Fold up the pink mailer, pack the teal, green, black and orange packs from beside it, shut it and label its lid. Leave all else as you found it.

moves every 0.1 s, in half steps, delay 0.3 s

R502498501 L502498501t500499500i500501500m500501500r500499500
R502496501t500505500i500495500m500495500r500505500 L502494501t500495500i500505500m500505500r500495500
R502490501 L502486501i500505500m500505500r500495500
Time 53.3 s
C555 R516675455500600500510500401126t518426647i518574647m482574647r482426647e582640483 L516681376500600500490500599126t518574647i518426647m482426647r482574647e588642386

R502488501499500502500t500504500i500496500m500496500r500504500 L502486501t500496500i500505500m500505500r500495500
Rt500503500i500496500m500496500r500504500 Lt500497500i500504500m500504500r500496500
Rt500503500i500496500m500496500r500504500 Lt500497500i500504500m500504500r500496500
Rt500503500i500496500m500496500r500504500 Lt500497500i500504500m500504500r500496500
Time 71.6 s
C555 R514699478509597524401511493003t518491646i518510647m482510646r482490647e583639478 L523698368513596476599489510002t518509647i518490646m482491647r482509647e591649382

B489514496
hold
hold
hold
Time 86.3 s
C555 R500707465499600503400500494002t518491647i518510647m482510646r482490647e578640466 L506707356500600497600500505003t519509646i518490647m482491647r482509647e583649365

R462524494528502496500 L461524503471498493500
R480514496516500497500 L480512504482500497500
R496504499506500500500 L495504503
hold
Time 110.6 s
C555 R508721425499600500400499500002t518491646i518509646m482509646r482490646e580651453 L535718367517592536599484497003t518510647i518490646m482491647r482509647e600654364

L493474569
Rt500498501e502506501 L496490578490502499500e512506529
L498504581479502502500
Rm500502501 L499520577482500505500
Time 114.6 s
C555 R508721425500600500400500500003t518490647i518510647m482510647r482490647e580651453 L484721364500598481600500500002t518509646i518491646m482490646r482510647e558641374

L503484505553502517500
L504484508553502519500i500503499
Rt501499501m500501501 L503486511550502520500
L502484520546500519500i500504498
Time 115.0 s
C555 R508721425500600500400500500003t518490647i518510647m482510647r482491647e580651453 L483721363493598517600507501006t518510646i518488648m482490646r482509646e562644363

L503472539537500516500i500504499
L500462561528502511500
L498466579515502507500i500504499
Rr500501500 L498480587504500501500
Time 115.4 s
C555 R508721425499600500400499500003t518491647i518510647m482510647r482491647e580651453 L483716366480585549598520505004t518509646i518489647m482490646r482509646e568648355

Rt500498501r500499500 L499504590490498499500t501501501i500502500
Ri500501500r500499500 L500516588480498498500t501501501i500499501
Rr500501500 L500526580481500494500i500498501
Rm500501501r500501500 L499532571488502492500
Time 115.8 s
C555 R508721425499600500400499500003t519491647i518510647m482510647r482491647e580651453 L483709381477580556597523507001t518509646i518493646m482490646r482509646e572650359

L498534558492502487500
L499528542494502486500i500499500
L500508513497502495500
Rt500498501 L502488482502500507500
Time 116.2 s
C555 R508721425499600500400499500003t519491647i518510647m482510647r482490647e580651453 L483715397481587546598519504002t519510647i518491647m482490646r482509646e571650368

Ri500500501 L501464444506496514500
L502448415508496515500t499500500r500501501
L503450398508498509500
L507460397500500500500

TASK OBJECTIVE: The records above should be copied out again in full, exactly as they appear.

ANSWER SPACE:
Fold up the pink mailer, pack the teal, green, black and orange packs from beside it, shut it and label its lid. Leave all else as you found it.

moves every 0.1 s, in half steps, delay 0.3 s

R502498501 L502498501t500499500i500501500m500501500r500499500
R502496501t500505500i500495500m500495500r500505500 L502494501t500495500i500505500m500505500r500495500
R502490501 L502486501i500505500m500505500r500495500
Time 53.3 s
C555 R516675455500600500510500401126t518426647i518574647m482574647r482426647e582640483 L516681376500600500490500599126t518574647i518426647m482426647r482574647e588642386

R502488501499500502500t500504500i500496500m500496500r500504500 L502486501t500496500i500505500m500505500r500495500
Rt500503500i500496500m500496500r500504500 Lt500497500i500504500m500504500r500496500
Rt500503500i500496500m500496500r500504500 Lt500497500i500504500m500504500r500496500
Rt500503500i500496500m500496500r500504500 Lt500497500i500504500m500504500r500496500
Time 71.6 s
C555 R514699478509597524401511493003t518491646i518510647m482510646r482490647e583639478 L523698368513596476599489510002t518509647i518490646m482491647r482509647e591649382

B489514496
hold
hold
hold
Time 86.3 s
C555 R500707465499600503400500494002t518491647i518510647m482510646r482490647e578640466 L506707356500600497600500505003t519509646i518490647m482491647r482509647e583649365

R462524494528502496500 L461524503471498493500
R480514496516500497500 L480512504482500497500
R496504499506500500500 L495504503
hold
Time 110.6 s
C555 R508721425499600500400499500002t518491646i518509646m482509646r482490646e580651453 L535718367517592536599484497003t518510647i518490646m482491647r482509647e600654364

L493474569
Rt500498501e502506501 L496490578490502499500e512506529
L498504581479502502500
Rm500502501 L499520577482500505500
Time 114.6 s
C555 R508721425500600500400500500003t518490647i518510647m482510647r482490647e580651453 L484721364500598481600500500002t518509646i518491646m482490646r482510647e558641374

L503484505553502517500
L504484508553502519500i500503499
Rt501499501m500501501 L503486511550502520500
L502484520546500519500i500504498
Time 115.0 s
C555 R508721425500600500400500500003t518490647i518510647m482510647r482491647e580651453 L483721363493598517600507501006t518510646i518488648m482490646r482509646e562644363

L503472539537500516500i500504499
L500462561528502511500
L498466579515502507500i500504499
Rr500501500 L498480587504500501500
Time 115.4 s
C555 R508721425499600500400499500003t518491647i518510647m482510647r482491647e580651453 L483716366480585549598520505004t518509646i518489647m482490646r482509646e568648355

Rt500498501r500499500 L499504590490498499500t501501501i500502500
Ri500501500r500499500 L500516588480498498500t501501501i500499501
Rr500501500 L500526580481500494500i500498501
Rm500501501r500501500 L499532571488502492500
Time 115.8 s
C555 R508721425499600500400499500003t519491647i518510647m482510647r482491647e580651453 L483709381477580556597523507001t518509646i518493646m482490646r482509646e572650359

L498534558492502487500
L499528542494502486500i500499500
L500508513497502495500
Rt500498501 L502488482502500507500
Time 116.2 s
C555 R508721425499600500400499500003t519491647i518510647m482510647r482490647e580651453 L483715397481587546598519504002t519510647i518491647m482490646r482509646e571650368

Ri500500501 L501464444506496514500
L502448415508496515500t499500500r500501501
L503450398508498509500
L507460397500500500500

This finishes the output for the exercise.